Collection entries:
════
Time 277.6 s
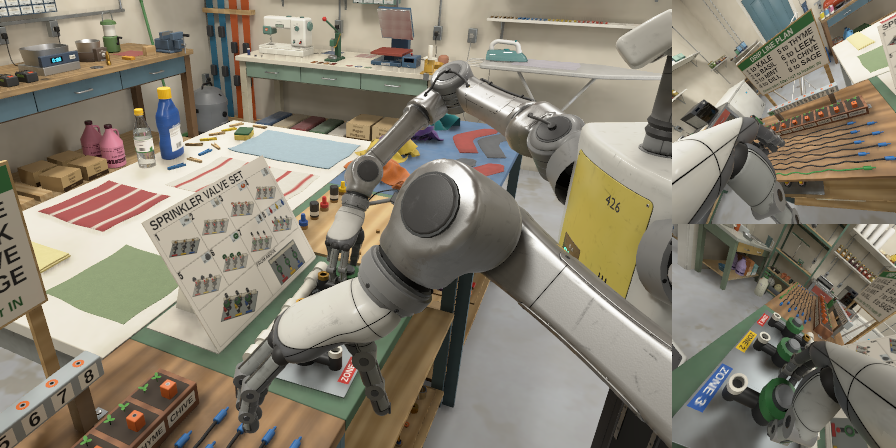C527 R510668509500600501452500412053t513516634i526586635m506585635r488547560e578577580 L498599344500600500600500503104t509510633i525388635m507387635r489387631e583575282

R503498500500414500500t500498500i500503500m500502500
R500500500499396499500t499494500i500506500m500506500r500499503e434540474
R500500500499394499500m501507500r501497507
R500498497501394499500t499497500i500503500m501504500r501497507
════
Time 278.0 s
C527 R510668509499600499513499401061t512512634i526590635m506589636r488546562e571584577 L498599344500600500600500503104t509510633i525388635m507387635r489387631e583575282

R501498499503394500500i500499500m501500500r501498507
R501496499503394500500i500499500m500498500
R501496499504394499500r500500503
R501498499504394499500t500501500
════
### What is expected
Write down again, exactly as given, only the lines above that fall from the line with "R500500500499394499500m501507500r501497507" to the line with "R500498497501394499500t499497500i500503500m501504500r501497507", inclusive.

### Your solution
R500500500499394499500m501507500r501497507
R500498497501394499500t499497500i500503500m501504500r501497507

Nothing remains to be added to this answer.